ANE/CONTRIBUTION_SUBMISSION.md

# Contribution submission guide

This file summarizes what was done on branch `contribution/benchmark-m5-and-fixes` and how to submit it.

---

## 1. Benchmark (submit to Issue #3)

**Link:** https://github.com/maderix/ANE/issues/3

**Post this as a new comment:**

```
## M5 MacBook Pro benchmark (static pipeline, 20 steps)

- **Chip:** Apple M5, 10-core (4P+6E)
- **RAM:** 24 GB
- **macOS:** 26.3 (Build 25D125)
- **Run:** `./train_large --data ./tinystories_data00.bin --steps 20 --lr 1e-4`

### Efficiency report
- Total steps: 20
- Wall time: 10423 ms (10.4 s)
- Compile time: 7187 ms (69.0%)
- Train time: 2542 ms (24.4%)
- **Avg train: 127.1 ms/step**
- ANE TFLOPS: 0.73 sustained
- ANE utilization: 4.6% of 15.8 TFLOPS

Full output with JSON lines is in `benchmarks/my_m5_benchmark_output.txt` (or paste the contents below).
```

Then paste the contents of `benchmarks/my_m5_benchmark_output.txt` in the same comment, or attach it.

---

## 2. Bug fix (PR)

**Fix:** Guard short token datasets in `train_large_ane.m` and `training/training_dynamic/train.m`.
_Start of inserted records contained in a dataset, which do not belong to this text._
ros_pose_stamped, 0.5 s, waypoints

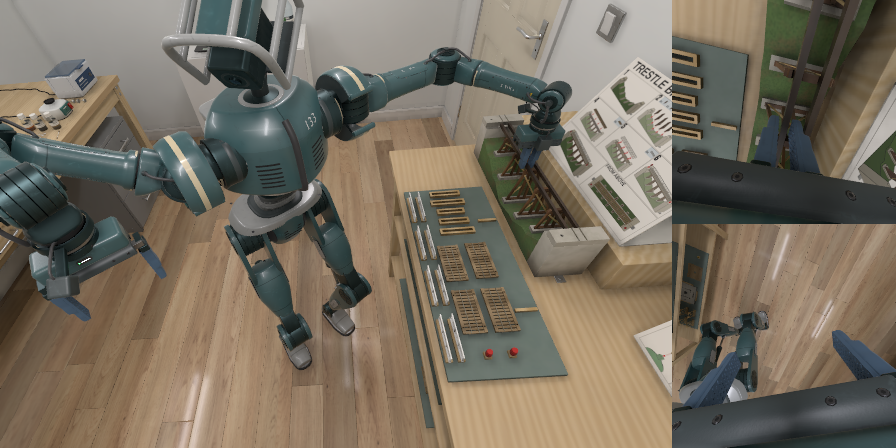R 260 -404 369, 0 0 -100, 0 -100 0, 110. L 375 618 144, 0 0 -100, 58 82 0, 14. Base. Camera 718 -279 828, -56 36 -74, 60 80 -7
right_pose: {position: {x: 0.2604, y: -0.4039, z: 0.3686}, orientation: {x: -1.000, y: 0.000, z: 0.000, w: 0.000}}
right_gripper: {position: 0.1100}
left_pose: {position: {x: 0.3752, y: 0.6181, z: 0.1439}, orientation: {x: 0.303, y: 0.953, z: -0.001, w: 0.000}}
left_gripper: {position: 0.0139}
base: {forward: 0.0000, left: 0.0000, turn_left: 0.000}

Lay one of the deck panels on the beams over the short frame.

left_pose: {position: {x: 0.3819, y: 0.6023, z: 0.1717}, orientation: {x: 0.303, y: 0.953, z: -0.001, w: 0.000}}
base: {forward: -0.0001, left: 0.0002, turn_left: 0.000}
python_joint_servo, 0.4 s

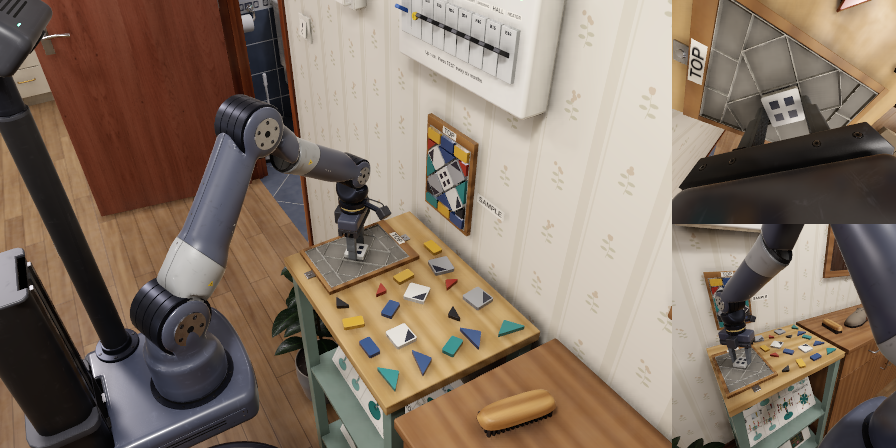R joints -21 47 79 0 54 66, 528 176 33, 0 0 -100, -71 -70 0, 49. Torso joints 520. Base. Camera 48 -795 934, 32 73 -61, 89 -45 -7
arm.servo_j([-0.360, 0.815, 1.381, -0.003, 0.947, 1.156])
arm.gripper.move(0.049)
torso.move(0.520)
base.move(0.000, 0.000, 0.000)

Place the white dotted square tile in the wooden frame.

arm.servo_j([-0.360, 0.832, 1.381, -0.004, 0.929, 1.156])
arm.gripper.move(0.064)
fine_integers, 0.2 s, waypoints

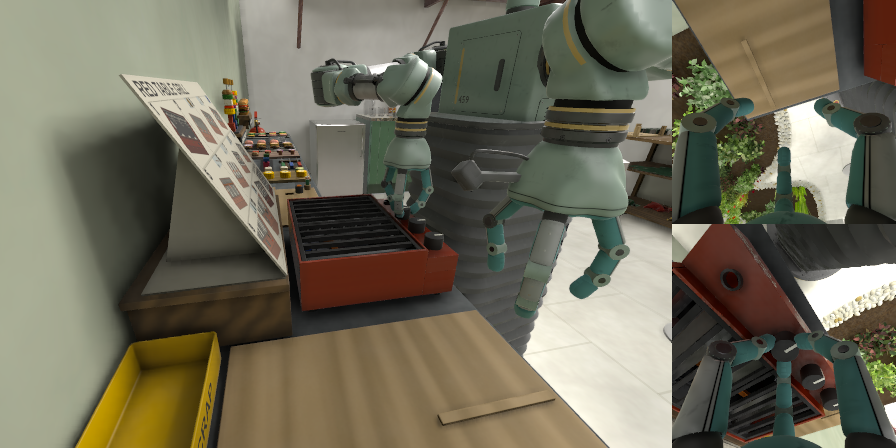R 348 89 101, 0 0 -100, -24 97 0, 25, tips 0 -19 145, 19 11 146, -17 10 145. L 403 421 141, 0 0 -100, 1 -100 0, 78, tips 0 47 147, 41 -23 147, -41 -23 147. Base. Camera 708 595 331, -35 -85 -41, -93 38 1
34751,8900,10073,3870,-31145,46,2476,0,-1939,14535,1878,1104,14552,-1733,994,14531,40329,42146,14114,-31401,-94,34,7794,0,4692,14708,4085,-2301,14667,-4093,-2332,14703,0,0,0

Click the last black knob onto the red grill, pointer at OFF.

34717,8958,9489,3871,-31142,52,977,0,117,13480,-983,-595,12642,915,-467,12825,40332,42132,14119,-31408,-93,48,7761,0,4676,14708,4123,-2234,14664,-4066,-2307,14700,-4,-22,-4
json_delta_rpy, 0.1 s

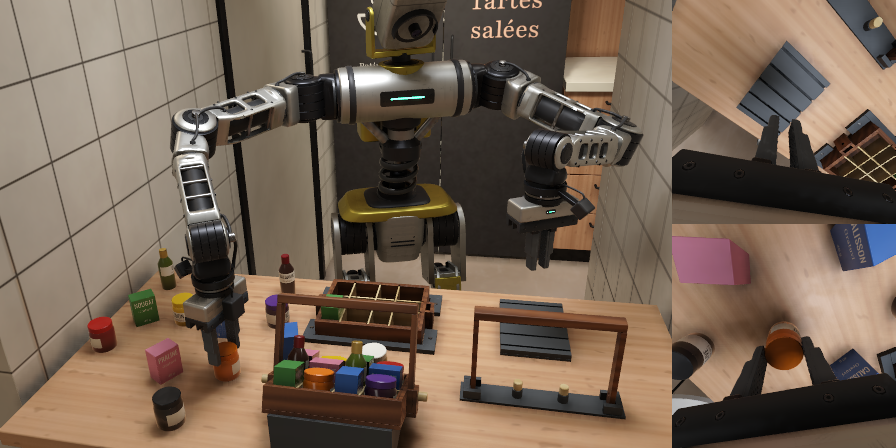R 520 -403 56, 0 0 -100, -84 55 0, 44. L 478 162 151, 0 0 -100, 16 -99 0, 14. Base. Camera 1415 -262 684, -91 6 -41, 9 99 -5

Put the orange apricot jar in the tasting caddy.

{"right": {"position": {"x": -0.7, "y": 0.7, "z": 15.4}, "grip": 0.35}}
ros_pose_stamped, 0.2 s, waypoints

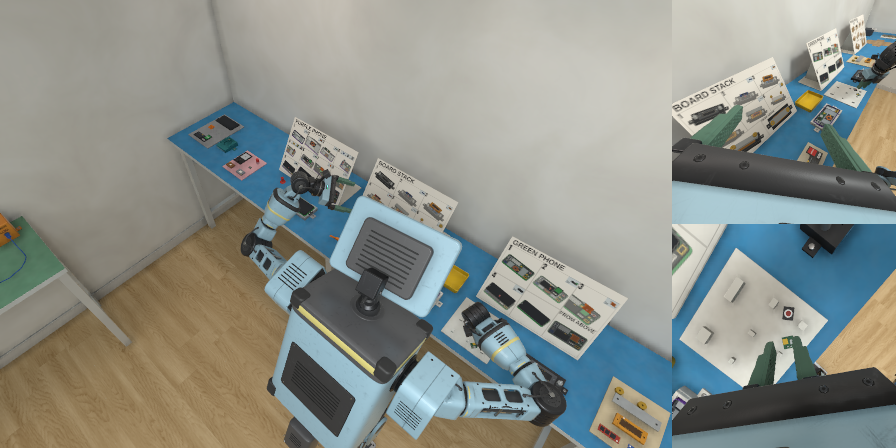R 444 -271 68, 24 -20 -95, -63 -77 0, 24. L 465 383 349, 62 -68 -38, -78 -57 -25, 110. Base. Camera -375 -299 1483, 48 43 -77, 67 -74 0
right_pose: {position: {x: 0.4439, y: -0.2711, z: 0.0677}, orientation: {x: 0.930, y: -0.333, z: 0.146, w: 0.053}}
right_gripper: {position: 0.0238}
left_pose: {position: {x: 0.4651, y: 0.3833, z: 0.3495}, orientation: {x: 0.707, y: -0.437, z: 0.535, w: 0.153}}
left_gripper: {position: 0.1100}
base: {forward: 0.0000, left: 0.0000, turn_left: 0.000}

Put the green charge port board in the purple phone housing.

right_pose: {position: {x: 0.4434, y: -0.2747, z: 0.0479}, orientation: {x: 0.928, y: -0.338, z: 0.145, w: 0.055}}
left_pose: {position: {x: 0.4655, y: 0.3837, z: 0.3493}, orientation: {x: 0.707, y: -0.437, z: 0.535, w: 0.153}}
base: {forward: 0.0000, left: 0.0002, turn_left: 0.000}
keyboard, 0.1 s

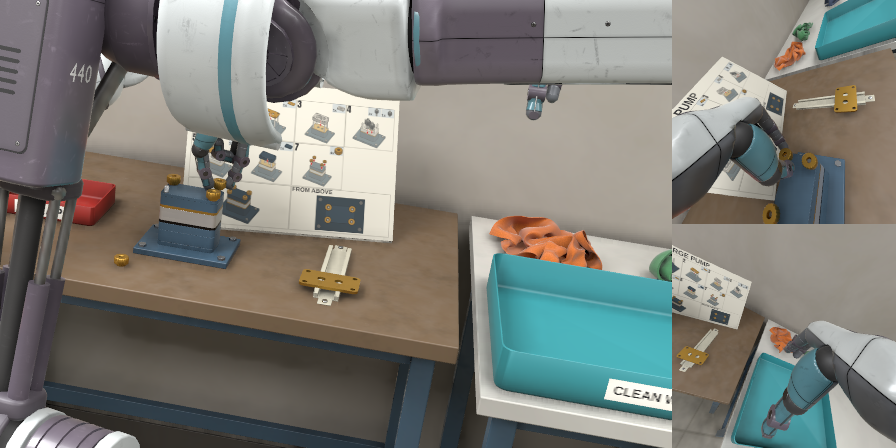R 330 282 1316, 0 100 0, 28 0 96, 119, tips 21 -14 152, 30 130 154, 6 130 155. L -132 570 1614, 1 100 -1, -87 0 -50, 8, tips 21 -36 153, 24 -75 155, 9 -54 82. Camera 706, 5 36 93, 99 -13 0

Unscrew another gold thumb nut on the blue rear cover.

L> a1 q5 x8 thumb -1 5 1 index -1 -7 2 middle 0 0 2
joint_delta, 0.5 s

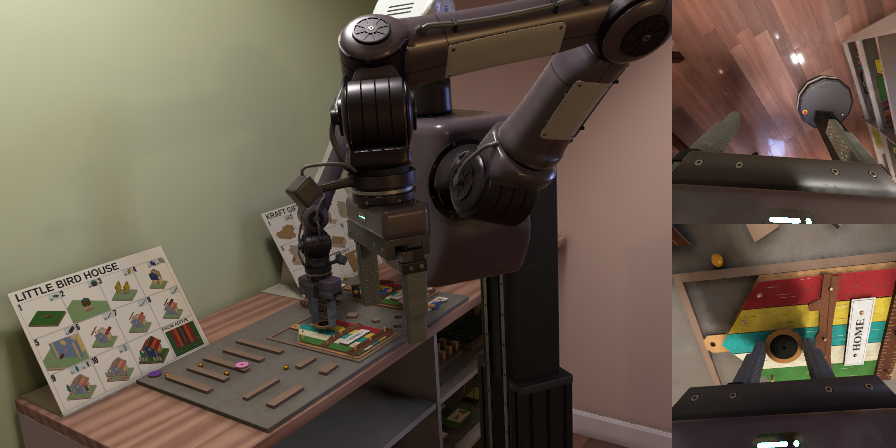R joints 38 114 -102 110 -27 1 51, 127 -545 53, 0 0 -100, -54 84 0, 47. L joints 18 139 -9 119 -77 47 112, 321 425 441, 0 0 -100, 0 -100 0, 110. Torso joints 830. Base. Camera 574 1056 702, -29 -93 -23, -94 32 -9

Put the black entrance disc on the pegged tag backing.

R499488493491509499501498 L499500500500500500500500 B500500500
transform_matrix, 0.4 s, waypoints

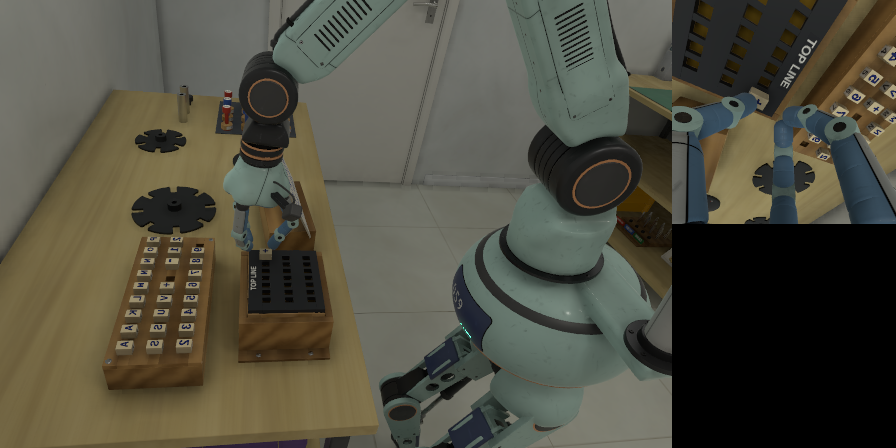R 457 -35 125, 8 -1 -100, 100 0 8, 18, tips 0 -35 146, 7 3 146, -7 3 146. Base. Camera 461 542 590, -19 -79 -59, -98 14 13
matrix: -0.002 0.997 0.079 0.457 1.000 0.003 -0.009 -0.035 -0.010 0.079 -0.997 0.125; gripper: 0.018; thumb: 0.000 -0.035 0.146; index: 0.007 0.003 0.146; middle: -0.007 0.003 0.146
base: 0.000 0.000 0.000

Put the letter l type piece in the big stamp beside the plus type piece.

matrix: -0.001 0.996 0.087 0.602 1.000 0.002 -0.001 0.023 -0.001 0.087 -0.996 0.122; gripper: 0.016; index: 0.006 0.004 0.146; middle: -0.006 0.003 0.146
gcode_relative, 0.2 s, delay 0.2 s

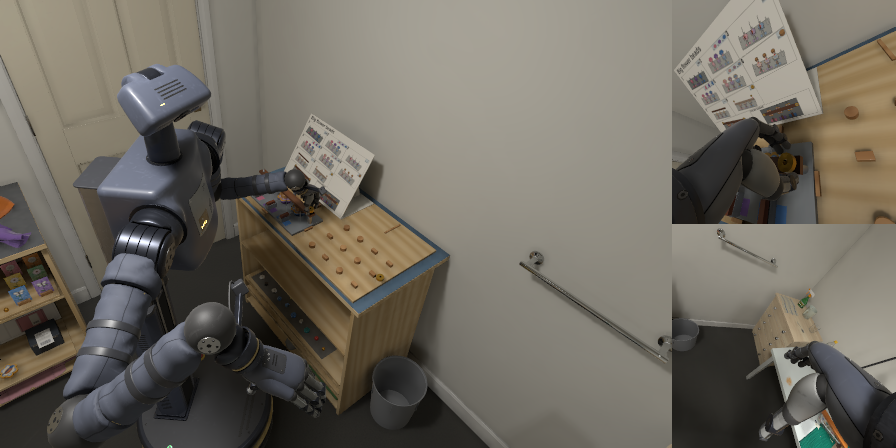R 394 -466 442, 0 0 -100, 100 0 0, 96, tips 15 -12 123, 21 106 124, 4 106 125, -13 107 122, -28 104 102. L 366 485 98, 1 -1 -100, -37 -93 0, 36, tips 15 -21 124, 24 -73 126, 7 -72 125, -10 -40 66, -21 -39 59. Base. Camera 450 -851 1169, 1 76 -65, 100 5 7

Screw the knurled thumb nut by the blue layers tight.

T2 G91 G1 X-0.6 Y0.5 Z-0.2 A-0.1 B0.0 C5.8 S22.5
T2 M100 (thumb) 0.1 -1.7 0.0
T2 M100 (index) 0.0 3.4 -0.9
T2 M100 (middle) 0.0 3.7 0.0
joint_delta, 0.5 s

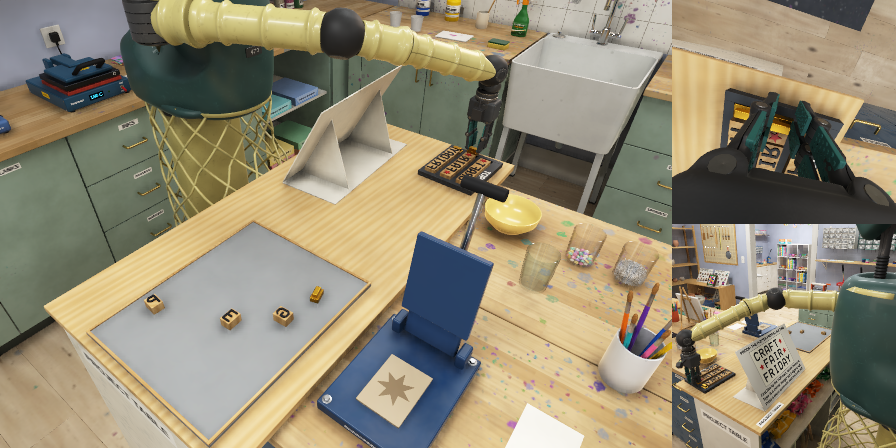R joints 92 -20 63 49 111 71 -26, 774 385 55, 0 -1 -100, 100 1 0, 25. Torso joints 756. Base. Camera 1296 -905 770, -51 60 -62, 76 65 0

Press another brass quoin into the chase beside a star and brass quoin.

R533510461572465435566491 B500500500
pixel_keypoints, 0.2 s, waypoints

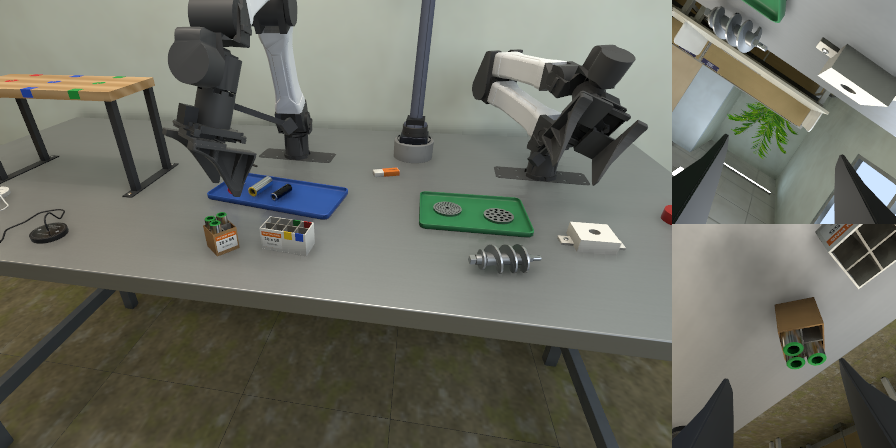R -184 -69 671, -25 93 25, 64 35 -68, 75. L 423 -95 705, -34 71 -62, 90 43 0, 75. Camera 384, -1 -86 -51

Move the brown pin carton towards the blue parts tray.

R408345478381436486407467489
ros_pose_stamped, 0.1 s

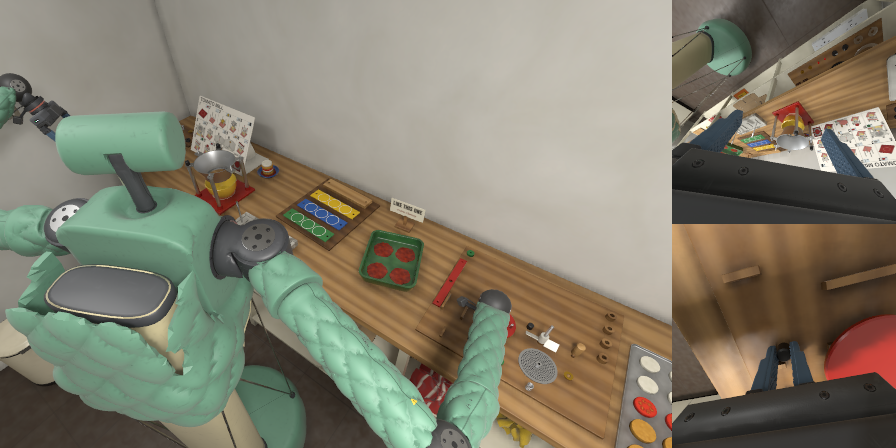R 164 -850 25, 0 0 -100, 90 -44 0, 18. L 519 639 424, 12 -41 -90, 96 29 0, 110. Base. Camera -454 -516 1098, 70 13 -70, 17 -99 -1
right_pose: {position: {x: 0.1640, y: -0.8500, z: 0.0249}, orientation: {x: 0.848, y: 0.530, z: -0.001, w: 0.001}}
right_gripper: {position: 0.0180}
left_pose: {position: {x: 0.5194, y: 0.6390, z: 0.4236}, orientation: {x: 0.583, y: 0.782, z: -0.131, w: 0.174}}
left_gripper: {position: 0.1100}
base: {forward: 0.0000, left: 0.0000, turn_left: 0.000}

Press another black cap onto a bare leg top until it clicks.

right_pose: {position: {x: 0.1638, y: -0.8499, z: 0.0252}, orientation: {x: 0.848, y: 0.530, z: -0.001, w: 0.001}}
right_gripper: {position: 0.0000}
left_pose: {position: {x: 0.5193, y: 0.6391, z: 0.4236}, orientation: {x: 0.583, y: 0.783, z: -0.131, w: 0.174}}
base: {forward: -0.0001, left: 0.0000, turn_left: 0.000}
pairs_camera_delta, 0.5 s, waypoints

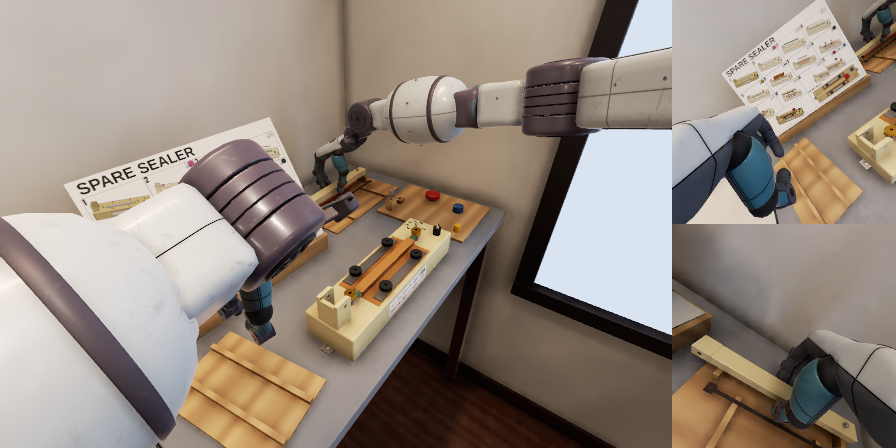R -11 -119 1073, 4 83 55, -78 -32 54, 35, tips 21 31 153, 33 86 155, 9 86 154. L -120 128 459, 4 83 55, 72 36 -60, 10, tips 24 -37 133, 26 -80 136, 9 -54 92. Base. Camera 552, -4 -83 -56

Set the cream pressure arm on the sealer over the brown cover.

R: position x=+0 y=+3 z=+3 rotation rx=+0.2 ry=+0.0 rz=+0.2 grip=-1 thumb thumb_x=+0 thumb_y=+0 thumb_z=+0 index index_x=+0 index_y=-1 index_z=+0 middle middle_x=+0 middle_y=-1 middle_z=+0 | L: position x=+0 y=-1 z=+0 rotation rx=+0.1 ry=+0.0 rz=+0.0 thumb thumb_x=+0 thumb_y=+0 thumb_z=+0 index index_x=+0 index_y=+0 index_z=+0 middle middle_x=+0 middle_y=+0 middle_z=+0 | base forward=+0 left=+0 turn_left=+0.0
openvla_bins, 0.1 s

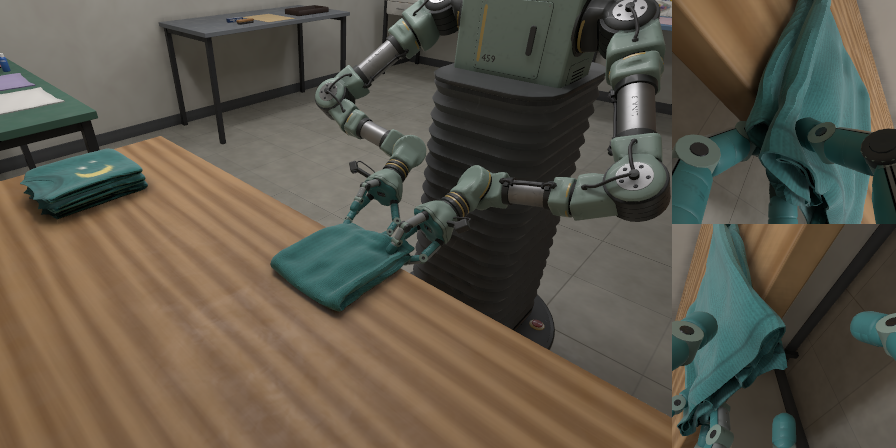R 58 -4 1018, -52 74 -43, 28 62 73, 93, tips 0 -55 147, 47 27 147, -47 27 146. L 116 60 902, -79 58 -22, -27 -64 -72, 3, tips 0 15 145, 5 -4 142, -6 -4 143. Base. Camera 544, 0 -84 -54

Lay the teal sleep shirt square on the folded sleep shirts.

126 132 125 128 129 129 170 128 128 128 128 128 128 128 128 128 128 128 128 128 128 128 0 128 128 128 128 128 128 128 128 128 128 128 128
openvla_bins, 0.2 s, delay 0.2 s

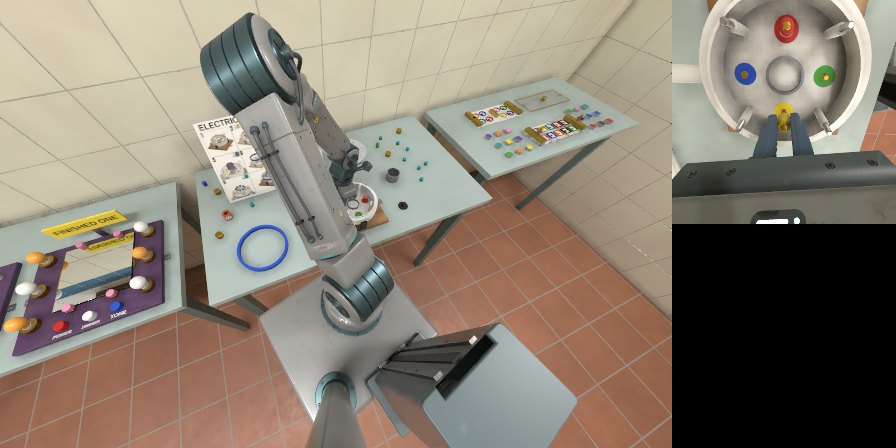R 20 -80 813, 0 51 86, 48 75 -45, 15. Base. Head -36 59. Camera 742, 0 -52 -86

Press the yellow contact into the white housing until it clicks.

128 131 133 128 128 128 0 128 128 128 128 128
**Why:** When `n_tokens <= SEQ + 1`, the expression `max_pos = n_tokens - SEQ - 1` underflows (unsigned), leading to a huge random range and possible out-of-bounds reads. `train_large.m` already had this guard; the other two pipelines did not.

**Changes:**
- `training/train_large_ane.m`: After `n_tokens = data_len / 2`, add a check that fails early with a clear error, munmap and close the fd, and return 1.
- `training/training_dynamic/train.m`: Same guard added.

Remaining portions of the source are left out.